Маленький, красивый чиновник, его новый любимец, Павел Саркизов, стоит перед ним, смело положив руку на обшлаг его кафтана.
– Извольте слезть! – говорит Саркизов тревожно.
– Чего?
– Извольте слезть!.. Вы по забывчивости… Слезайте…
И Саркизов смело потянул его за рукав…
Князь очнулся, огляделся и, вскочив как ужаленный, сразу шагнул прочь…
Он увидел себя сидящим среди погребальных дрог, поданных к подъезду для постановки гроба.
Жутко стало, защемило на сердце суеверного баловня счастья.
Князь быстро отошел, сел в свои дрожки и, отъезжая от толпы, отвернулся скорее…
Он чуял, какое у него в этот миг лицо, и не хотел казать его толпе.
– Видели? – говорила эта толпа шепотом.
– Да… По рассеянности!
– Ох, плохая примета…
– Совсем негодная примета. И верная.
– И без приметы вашей – приметно! По лицу его… Недолог!..

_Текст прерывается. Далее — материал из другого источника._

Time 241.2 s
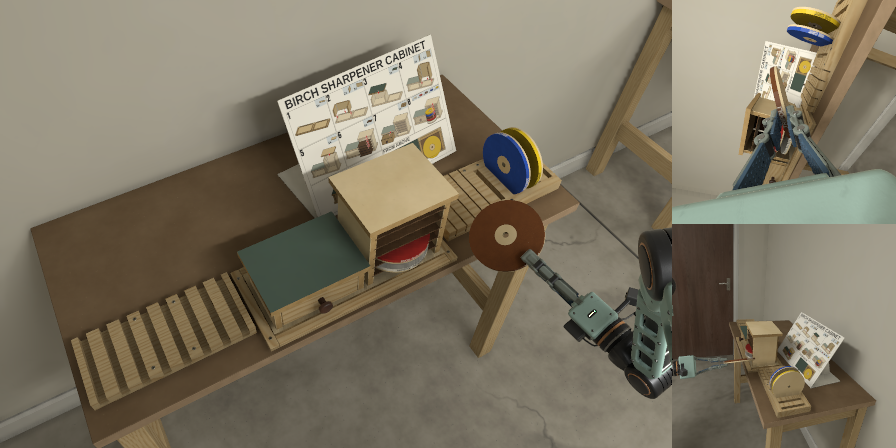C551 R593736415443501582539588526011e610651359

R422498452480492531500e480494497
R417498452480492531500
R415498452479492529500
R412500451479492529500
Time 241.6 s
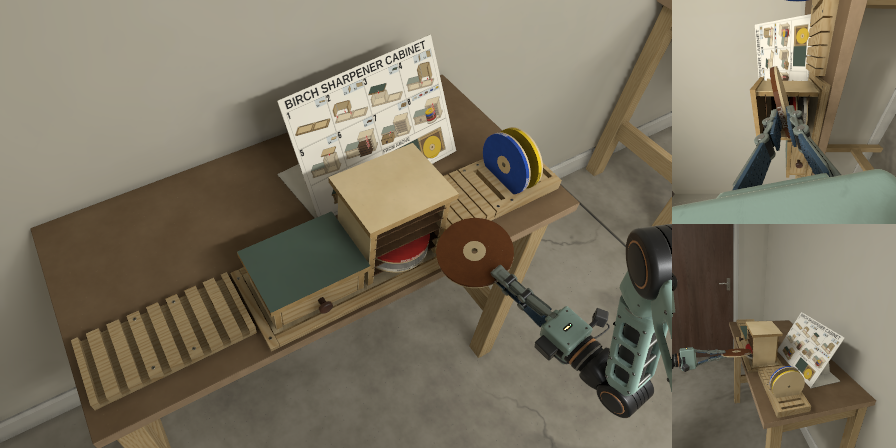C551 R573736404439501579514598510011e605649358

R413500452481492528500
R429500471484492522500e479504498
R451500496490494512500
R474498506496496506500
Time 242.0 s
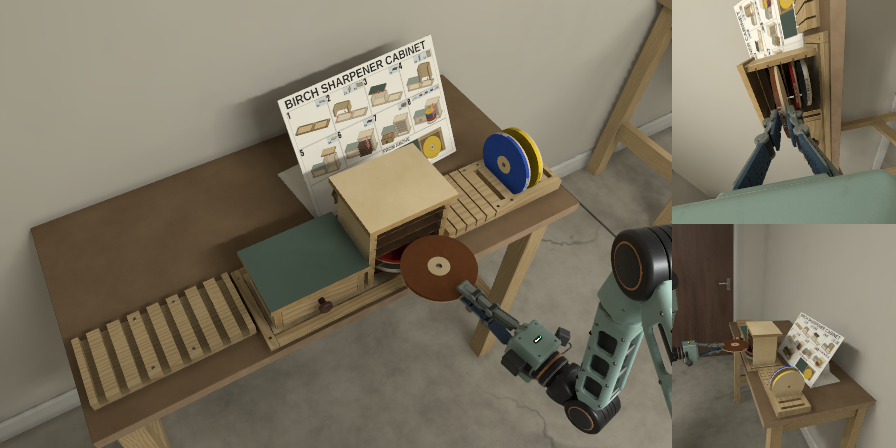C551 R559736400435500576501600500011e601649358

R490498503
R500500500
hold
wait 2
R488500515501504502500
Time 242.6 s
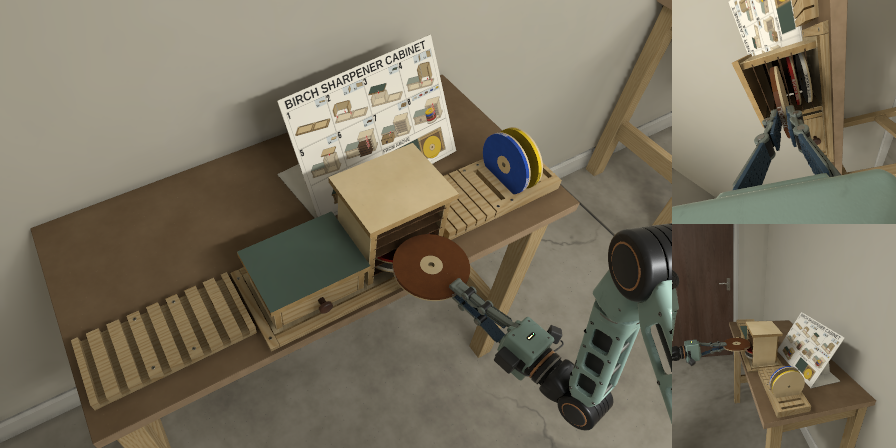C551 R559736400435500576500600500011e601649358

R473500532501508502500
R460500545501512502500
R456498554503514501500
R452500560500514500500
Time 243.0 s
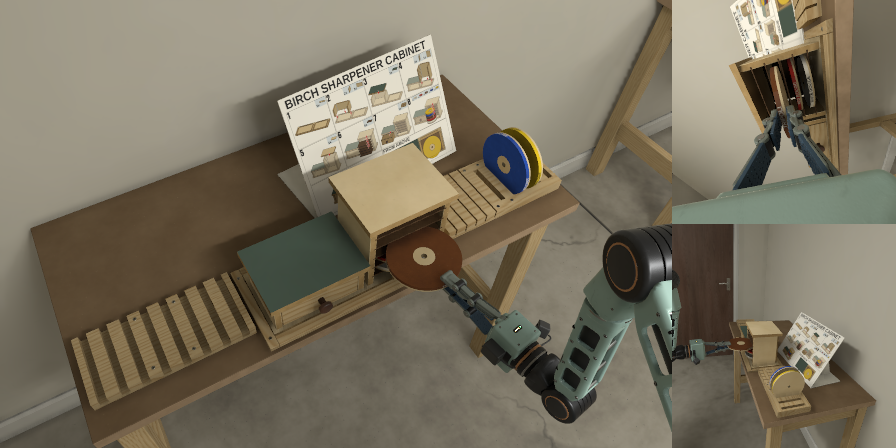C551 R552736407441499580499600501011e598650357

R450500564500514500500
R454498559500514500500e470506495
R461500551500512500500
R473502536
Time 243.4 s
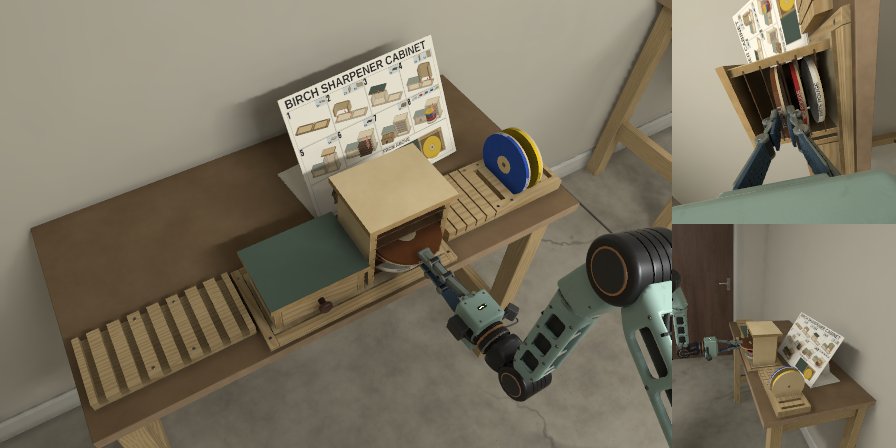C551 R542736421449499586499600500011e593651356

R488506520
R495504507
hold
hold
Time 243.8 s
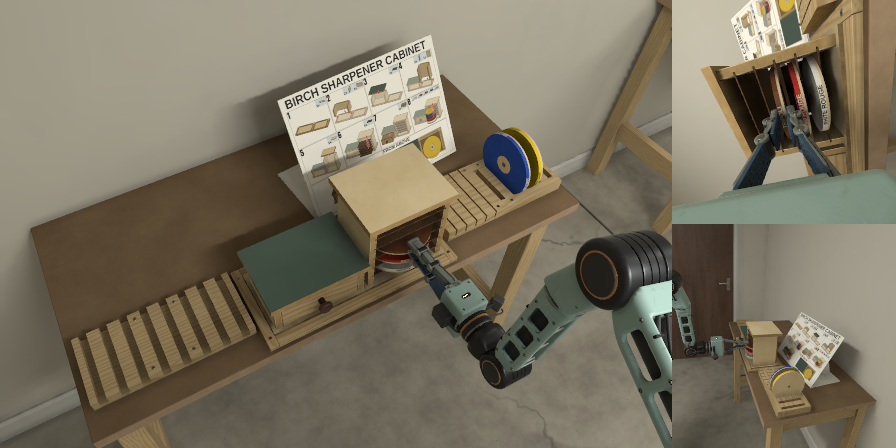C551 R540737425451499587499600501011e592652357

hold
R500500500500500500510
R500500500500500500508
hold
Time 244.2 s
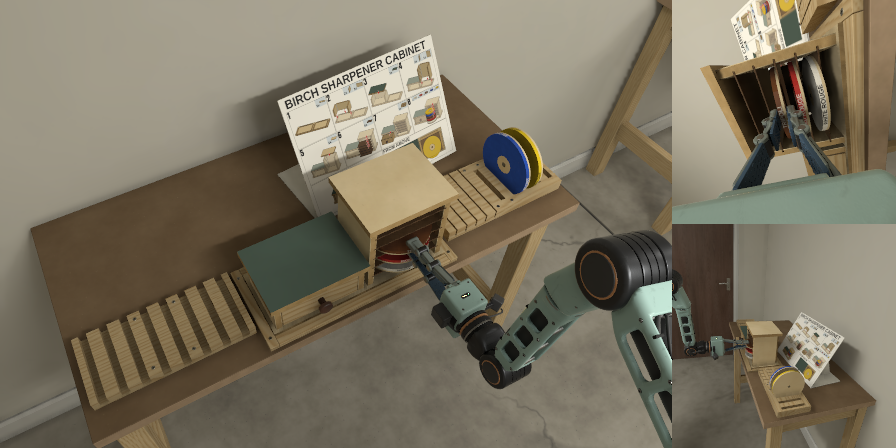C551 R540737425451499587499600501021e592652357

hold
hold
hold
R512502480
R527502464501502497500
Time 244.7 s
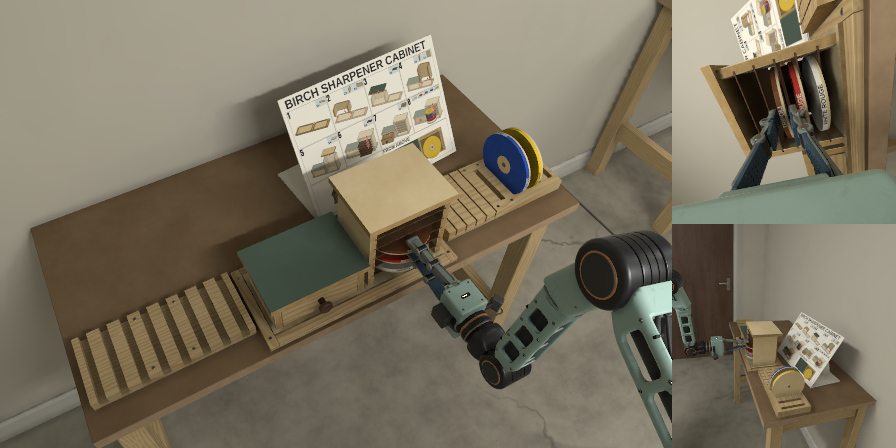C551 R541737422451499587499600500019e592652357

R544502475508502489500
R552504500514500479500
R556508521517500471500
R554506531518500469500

Так говорили, перешептываясь и толпясь вокруг погребальных дрог, собравшиеся офицеры…
«Ох, типун вам на язык! – грустно думал маленький и красивый чиновник-юноша, прислушиваясь к этому говору. – Злыдни! Вы бы рады! Да Бог милостив… Не допустит. Его смерть – моя погибель… Ох, Фортуна! Неужто она и со мной ныне – мудреные литеры вилами по воде пишет… Страшно… Помилуй Бог. Куда тогда бежать, где укрыться… Только разве за границу, в Польское королевство…»
Был он Саркизка – и весело жилося… Светел был весь мир Божий… Стал он чиновник канцелярии, Павел Григорьевич… на миг все блеснуло кругом еще ярче, но тотчас же темь началась, и вот все больше темнеет и темнеет… Надвигается отовсюду на душу оторопелую тяжелая мгла… и чудится ему голос:
«Я отшутила… Буде!..»
Это Фортуна кричит ему из мглы…
* * *
Ровная, голая, однообразная пустыня раскинулась без конца во все края… Ни камня, ни дерева, ни птицы, ни чего-либо, на чем взор остановить… Это степь молдавская.
Степь эта словно море разверзлось кругом, но черное, недвижимое, мертвое. Не то море, что лазурью и всеми радужными цветами отливает, встречая и провожая солнце, что журчит и поет, покрытое золотыми парусами, или порой, озлобясь, стонет и грозно ревет, будто борется с врагом, с невидимкой вихрем. Но, истратив весь порыв гнева, понемногу стихает, смотрится вновь в ясные небеса, а в нем сверкают, будто родясь в глубине, алмазные звезды.
Здесь, в этом черном и недвижном просторе, нет ни тиши, ни злобы – нет жизни.
В теплый октябрьский день, в этой степи, в окрестностях столицы Ясс, летели вскачь три экипажа, в шесть лошадей каждый. Вокруг передней открытой коляски неслось трое всадников конвойных.
В коляске, полулежа, бессильно опустив голову на широкую грудь и устремив тусклый взор в окрестную ширь и голь, бестрепетную и немую, сидел князь Таврический. Около него была его племянница… И ее взор тоже грустно блуждал по голой степи, будто искал чего-то…
Князь упрямо решился на отчаянный шаг, безрассудный, ребячески капризный и, быть может, гибельный…
Уехав из Галаца тотчас после похорон принца Карла, он весь сентябрь месяц прожил в Яссах.